This project is based on data from the KUNO-Kids health study, an ongoing birth cohort.

Since the start in 2015, all mothers planning to deliver their baby at the clinic St. Hedwig Regensburg and their partners have been invited to participate in the study. Exclusion criteria were mothers younger than 18 years of age or with insufficient German language skills limiting the understanding of the rationale of the study. Parents participated on a voluntary basis and provided written informed consent. The process was approved by the ethics board of the University of Regensburg in December 2014 (file number: 14–1010347).

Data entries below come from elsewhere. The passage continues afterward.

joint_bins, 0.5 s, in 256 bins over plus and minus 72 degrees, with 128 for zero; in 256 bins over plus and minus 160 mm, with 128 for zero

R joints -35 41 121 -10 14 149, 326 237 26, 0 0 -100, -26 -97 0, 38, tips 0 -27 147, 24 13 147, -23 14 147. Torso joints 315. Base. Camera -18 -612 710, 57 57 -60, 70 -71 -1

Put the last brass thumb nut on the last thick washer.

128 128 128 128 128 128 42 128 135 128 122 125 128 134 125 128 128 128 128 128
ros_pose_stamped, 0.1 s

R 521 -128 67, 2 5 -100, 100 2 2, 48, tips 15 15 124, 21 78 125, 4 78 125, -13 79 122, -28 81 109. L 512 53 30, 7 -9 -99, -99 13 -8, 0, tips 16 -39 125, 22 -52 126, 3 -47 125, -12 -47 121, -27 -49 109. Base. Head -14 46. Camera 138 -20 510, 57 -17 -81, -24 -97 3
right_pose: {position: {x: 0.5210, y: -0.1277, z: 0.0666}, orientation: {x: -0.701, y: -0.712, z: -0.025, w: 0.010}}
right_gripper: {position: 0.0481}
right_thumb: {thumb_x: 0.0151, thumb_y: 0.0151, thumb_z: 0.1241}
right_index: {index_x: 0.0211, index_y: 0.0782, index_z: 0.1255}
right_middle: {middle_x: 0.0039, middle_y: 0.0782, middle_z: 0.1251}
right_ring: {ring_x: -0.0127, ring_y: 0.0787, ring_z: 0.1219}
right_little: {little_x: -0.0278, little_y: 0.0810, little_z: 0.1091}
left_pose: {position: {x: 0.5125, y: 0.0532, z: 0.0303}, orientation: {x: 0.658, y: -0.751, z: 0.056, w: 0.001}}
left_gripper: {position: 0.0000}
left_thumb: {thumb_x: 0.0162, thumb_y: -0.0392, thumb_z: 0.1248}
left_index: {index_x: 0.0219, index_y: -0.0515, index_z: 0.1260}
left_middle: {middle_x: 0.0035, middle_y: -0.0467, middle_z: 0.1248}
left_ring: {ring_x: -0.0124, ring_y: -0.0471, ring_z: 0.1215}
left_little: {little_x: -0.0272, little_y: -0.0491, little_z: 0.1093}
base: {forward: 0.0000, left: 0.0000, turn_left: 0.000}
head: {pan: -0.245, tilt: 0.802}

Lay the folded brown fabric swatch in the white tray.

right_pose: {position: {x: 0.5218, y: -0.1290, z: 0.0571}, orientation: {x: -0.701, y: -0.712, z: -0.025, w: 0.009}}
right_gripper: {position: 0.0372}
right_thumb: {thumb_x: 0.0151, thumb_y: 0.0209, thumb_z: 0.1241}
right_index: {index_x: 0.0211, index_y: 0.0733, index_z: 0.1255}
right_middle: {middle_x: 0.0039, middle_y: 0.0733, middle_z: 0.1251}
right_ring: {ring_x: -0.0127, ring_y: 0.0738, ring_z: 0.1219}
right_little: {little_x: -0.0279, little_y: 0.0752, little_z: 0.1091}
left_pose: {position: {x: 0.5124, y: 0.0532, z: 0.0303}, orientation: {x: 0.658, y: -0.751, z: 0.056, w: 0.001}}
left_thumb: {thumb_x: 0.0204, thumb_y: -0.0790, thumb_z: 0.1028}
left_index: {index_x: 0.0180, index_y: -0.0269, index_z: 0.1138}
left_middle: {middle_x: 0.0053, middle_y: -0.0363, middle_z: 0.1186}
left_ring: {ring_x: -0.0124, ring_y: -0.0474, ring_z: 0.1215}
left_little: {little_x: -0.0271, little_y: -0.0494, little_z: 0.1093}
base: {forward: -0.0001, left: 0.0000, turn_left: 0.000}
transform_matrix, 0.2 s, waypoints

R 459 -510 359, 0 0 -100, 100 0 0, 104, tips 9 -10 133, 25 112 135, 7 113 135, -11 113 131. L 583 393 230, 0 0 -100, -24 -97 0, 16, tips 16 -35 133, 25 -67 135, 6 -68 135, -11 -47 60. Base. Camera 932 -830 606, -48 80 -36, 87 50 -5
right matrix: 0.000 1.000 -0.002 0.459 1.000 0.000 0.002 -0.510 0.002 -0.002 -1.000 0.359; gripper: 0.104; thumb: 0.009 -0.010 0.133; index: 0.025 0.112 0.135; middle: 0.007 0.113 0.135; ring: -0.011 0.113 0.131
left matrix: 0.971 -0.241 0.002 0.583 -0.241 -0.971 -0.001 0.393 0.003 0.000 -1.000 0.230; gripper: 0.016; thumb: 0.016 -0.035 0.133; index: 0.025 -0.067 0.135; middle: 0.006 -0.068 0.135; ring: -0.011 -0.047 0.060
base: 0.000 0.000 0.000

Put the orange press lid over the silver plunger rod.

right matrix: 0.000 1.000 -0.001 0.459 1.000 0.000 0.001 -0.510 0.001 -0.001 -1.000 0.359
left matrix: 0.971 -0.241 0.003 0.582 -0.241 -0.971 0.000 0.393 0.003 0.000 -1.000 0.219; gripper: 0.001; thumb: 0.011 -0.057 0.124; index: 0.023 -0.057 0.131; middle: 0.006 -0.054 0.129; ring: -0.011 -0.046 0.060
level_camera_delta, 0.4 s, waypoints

Information was gathered through an interview with the mothers after they gave birth and follow-up-questionnaires mailed to the parents after 4 weeks, 6 months and hereafter on every birthday of the child [25]. For this specific project, parents having participated in the study for at least 1 year were included. Included parents are shown in Fig. 1: Participation throughout the course of the study.

Fig. 1
figure 1

Participation throughout the course of the study

Parental heights and weights were collected through questionnaires (mothers before pregnancy and 1 year after child’s birth and fathers 4 weeks after child’s birth). Weight categories were defined according to WHO classifications (BMI < 18.5 underweight, BMI 18.5–25normal weight, BMI 25–30overweight, BMI ≥ 30obesity) [26]. One year after the child was born, information on parents suffering or ever having suffered from hypertension or T2DM (self-reported diagnosis) was gathered. Information on mothers having suffered from gestational diabetes mellitus (GDM) during the pregnancy with the study child was gathered in an interview shortly after birth.

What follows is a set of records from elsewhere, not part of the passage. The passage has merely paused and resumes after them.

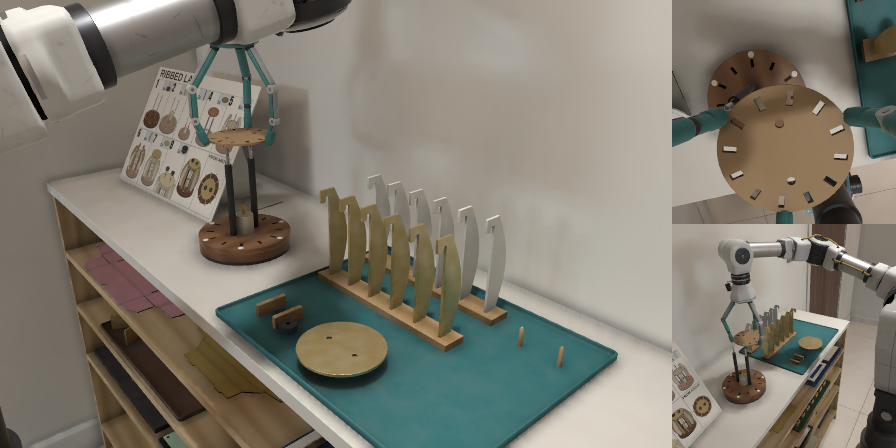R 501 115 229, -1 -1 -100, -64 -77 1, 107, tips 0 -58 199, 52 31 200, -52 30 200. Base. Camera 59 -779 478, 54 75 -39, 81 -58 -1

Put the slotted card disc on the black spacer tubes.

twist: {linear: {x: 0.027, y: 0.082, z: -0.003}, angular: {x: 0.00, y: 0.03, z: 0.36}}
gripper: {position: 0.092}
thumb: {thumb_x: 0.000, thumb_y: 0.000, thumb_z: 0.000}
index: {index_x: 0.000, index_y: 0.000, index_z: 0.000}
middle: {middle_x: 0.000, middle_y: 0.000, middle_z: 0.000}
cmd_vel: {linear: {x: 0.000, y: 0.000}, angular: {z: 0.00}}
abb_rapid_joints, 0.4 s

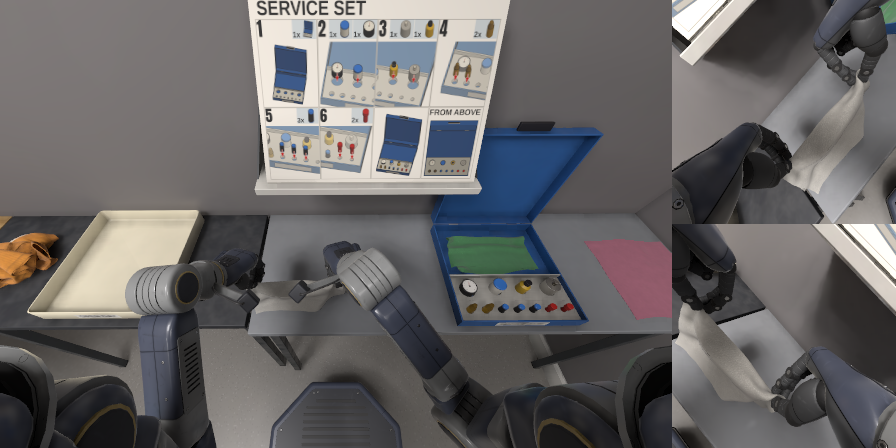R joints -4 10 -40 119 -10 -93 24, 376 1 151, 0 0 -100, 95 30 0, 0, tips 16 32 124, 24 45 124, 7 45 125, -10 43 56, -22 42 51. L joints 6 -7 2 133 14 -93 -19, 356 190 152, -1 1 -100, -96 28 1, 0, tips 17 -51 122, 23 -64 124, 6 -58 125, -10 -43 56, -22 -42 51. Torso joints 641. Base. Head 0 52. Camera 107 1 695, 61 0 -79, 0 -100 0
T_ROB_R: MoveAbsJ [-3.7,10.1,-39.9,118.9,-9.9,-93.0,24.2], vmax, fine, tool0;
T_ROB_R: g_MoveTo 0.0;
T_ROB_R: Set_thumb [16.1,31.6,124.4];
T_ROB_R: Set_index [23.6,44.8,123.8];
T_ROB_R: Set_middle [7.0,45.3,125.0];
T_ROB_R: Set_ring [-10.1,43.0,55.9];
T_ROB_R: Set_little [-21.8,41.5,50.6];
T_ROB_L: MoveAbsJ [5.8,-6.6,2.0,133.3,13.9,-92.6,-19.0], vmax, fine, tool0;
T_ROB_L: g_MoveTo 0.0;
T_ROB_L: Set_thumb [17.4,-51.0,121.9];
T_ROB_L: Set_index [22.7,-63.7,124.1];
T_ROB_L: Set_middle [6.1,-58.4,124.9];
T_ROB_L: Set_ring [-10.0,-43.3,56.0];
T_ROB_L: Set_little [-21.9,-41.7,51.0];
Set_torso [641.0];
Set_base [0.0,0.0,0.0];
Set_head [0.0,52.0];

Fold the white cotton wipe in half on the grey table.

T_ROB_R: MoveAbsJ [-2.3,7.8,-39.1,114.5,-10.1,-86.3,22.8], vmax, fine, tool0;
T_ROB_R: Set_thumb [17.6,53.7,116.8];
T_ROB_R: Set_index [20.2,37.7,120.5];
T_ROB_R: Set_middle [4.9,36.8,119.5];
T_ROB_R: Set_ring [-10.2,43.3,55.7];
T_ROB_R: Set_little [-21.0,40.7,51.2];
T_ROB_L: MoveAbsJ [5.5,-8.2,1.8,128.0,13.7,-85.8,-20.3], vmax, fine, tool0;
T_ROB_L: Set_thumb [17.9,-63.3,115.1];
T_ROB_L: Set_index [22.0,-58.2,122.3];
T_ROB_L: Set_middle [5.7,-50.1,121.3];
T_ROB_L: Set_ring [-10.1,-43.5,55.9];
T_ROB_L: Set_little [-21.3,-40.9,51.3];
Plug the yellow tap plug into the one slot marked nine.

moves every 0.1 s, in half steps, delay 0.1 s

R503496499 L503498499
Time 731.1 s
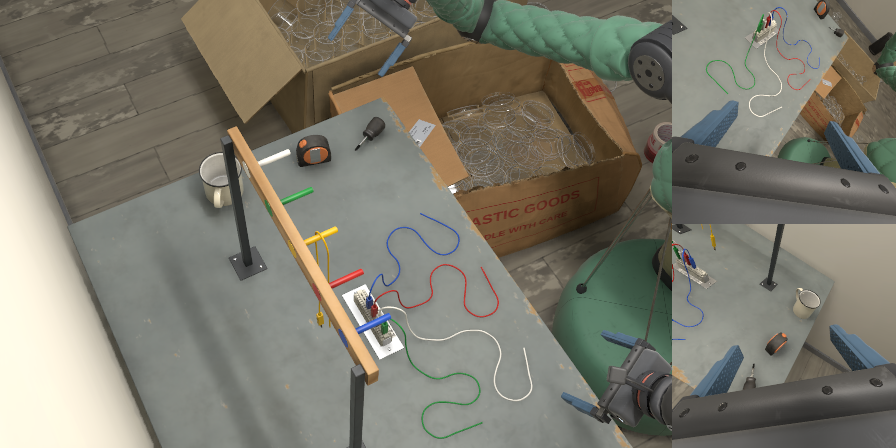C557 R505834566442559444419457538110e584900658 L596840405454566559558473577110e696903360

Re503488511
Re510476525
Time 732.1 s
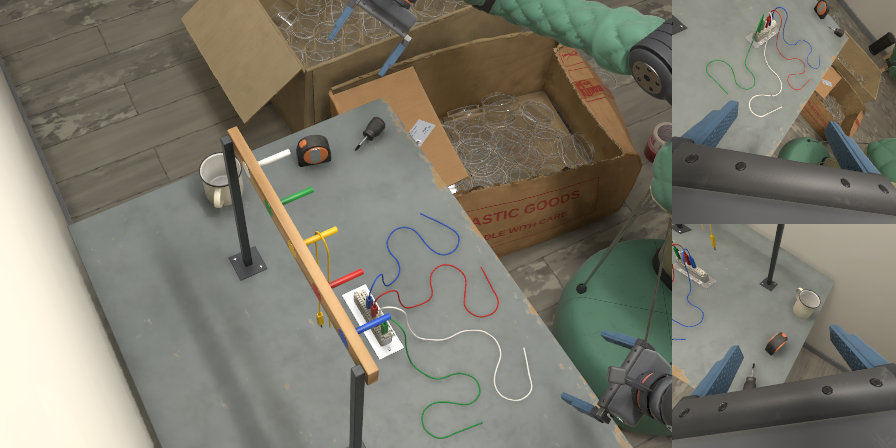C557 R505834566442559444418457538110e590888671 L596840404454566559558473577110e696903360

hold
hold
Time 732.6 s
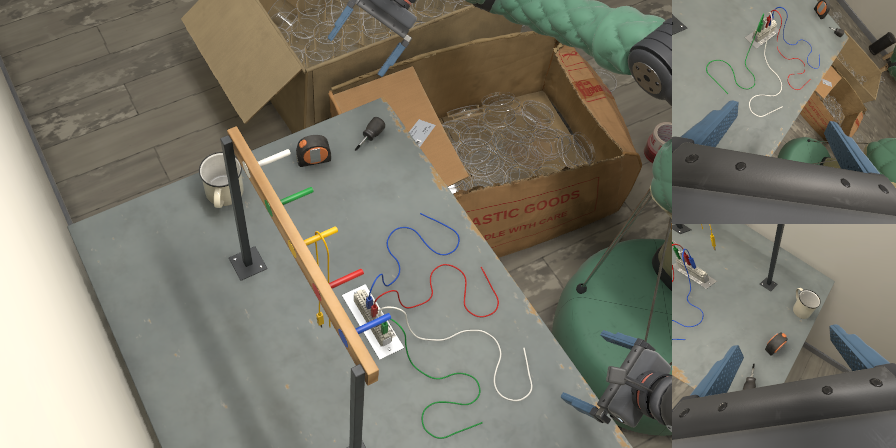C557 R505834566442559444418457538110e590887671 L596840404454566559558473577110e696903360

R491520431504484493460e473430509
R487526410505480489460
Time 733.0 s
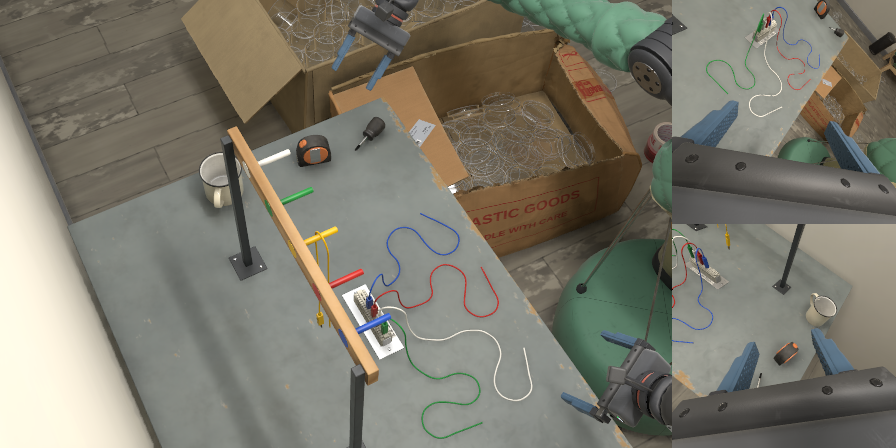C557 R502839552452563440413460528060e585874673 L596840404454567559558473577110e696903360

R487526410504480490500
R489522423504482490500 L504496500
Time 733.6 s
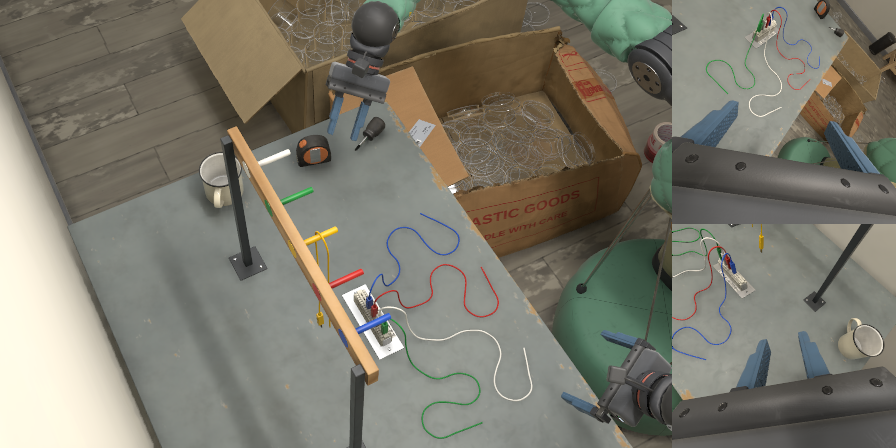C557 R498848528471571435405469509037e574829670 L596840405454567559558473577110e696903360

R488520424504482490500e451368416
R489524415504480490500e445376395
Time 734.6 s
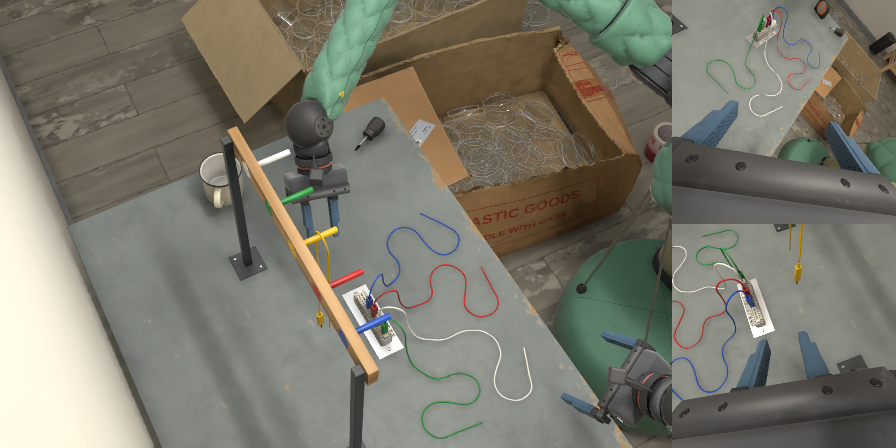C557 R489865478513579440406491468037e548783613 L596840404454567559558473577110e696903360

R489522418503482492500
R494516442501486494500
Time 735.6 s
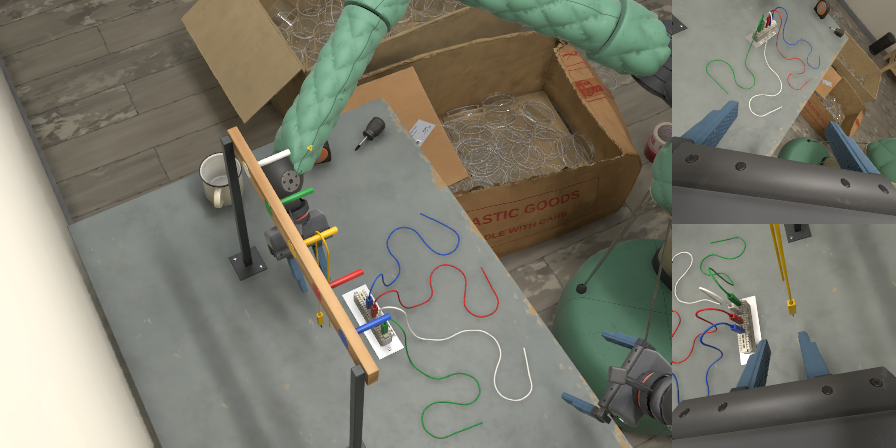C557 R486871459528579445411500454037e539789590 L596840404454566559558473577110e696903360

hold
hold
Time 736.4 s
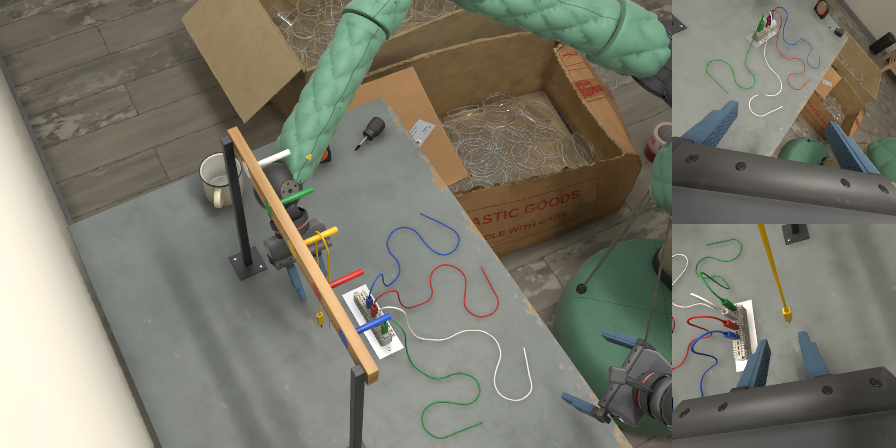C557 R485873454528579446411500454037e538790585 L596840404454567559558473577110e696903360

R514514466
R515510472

Smoking habits were evaluated by asking whether parents had ever smoked more than 100 cigarettes in their life and whether they were currently (mothers 1 year after the child’s birth, fathers 4 weeks after the child’s birth) smoking. Participants indicating that they had never smoked more than 100 cigarettes in their life were defined as never-smokers. Participants who declared that they had smoked more than 100 cigarettes in their life but did not currently smoke were defined as ex-smokers and participants that answered that they currently smoked cigarettes were defined as smokers.

Quantities of recent alcohol consumption (amount of bottles (0.5 l) of light beer or beer, glasses of wine (0.25 l) or sparkling wine (0.1 l) and shots (0.02 l) consumed per week) were evaluated 1 year after the child’s birth for mothers and 4 weeks after the child’s birth for fathers. In previous studies, an alcohol consumption of more than 10–12 g/day for healthy women and 20–24 g/day for healthy men was described as risky alcohol consumption [27]. An alcohol consumption of more than 10 g/day for mothers and 20 g/day for fathers was therefore defined as risky alcohol consumption.

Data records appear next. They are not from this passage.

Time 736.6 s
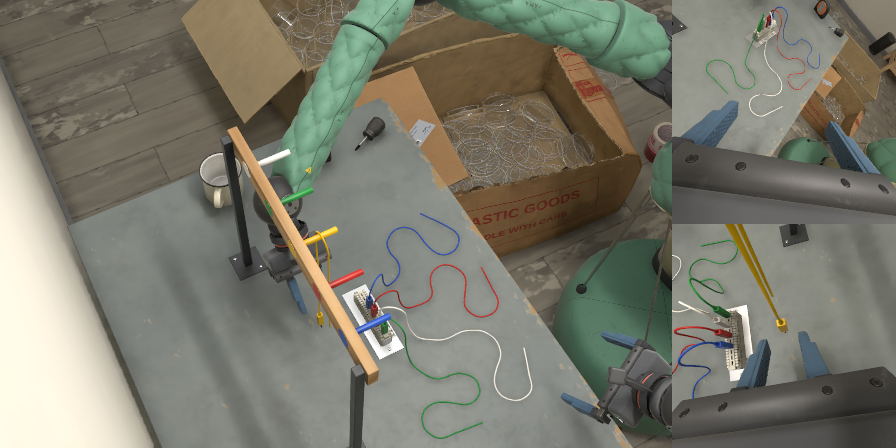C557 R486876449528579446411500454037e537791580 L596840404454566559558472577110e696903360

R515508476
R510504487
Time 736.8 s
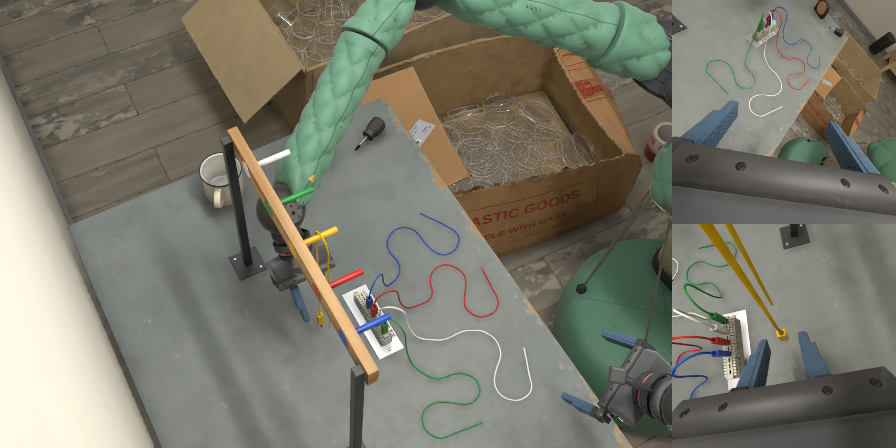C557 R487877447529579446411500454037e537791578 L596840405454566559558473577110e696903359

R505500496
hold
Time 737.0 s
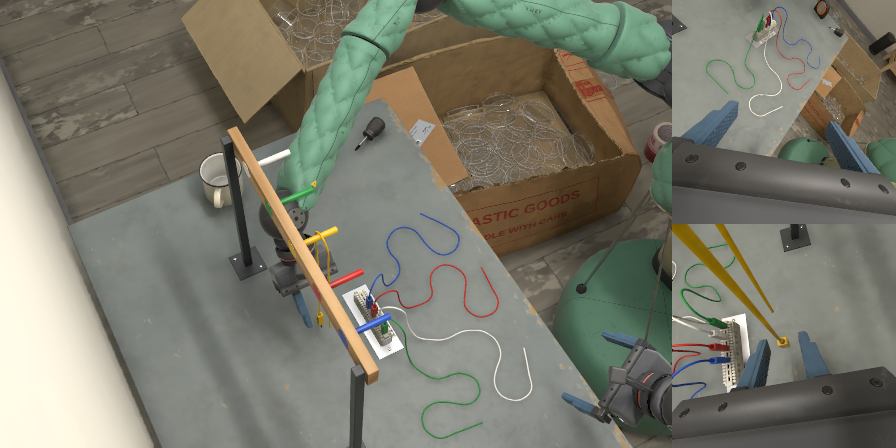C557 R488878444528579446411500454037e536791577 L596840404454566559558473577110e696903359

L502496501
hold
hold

Maternal breastfeeding at the time of potential alcohol consumption and smoking was evaluated by asking whether their child was still fed breast milk.

Parental raw or cooked vegetables and fresh fruits consumption (never, once a month, several times a month, once a week, several times a week, almost daily or several times a day) as well as mothers engagement in sports (amount of hours per week) were evaluated 1 year after the child’s birth. A choosing of an “almost daily” or “several times a day” consumption of fresh fruits was counted as daily fruits consumption. A choosing of an “almost daily” or “several times a day” consumption of either raw vegetables and salads or cooked vegetables or a “several times a week” consumption of both raw vegetables and cooked vegetables was counted as daily vegetables consumption. Mothers’ ages were obtained through the St. Hedwig clinic network, fathers’ ages were collected in the 2-year follow-up questionnaire. Information on further socio-demographic characteristics of the study population (parental migration background, education and employment as well as maternal marital status) was collected through an interview shortly after birth and questionnaires 4 weeks and 1 year after birth.

Statistics

Data was analysed using “SPSS” (version 25). Parental body mass indexes (BMI) and prevalences for parental overweight and obesity were calculated. For continuative analysis, a weighting factor taking into account the higher percentage of parents having graduated from grammar school in our study compared to the general population was applied [28].

Lifetime prevalences for parental hypertension and T2DM as well as prevalences for maternal GDM were calculated. Parental smoking habits were examined by calculating prevalences of never-smokers, ex-smokers and current smokers. Parental consumption of pure alcohol per day was calculated using common alcohol percentages (2.5% for light beer, 5% for beer, 11% for wine and sparkling wine and 38% for shots). Prevalences of parental risky alcohol consumption as well as daily fruits and vegetables consumption were calculated. Prevalences of maternal engagement in sports (none, < 2 h/week or > 2 h/week) were evaluated. 95% confidence intervals were calculated by bootstrap resampling.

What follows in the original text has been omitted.